When the same petitioner was before this Court in a similar matter

in CRLMC 2815 of 2024, this Court while allowing the application on

the basis of limitation, had authoritatively held that the period of

limitation shall be reckoned from the date of the Director of Factories

and Boilers obtaining knowledge of the accident to the date the

complaint is presented. The relevant part of the judgement reads as

under:

"12. The prime consideration to evaluate limitation is the date of 'knowledge' acquired by the Inspector. The expression employed in the provision makes it abundantly clear that, once any of the Inspectors working under the jurisdiction acquires the knowledge of the incident the limitation reckons from that day and the complaint must be filed within three months. It is not required under the said provision that the knowledge of the cause required to be known to the Officer in the higher echelons."

Contrary to the settled position of law, the learned Counsel for the

petitioner attempted to persuade this Court that the complaint is time

barred as the court has taken cognizance of the offence beyond the

statutory period prescribed under Section 106 of the Factories Act. This

appears to be slightly misleading.

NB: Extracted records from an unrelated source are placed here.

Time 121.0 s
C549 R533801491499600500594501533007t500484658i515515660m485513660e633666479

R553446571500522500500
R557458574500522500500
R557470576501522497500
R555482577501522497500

Be that as it may, the complaint in the

present case has been filed well within time; hence the ground of

limitation urged by the petitioner fails. Therefore, the petition deserves

no merit.

11. Accordingly, the CRLMC is dismissed.

However, liberty is granted to the petitioner to raise all other

issues before the learned court below at appropriate stage barring the

issue of limitation.

(S.S. Mishra) Judge

The High Court of Orissa, Cuttack.

Dated the 10th of April 2025/ Subhasis

Designation: Personal Assistant Reason: Authentication Location: High Court of Orissa, Cuttack.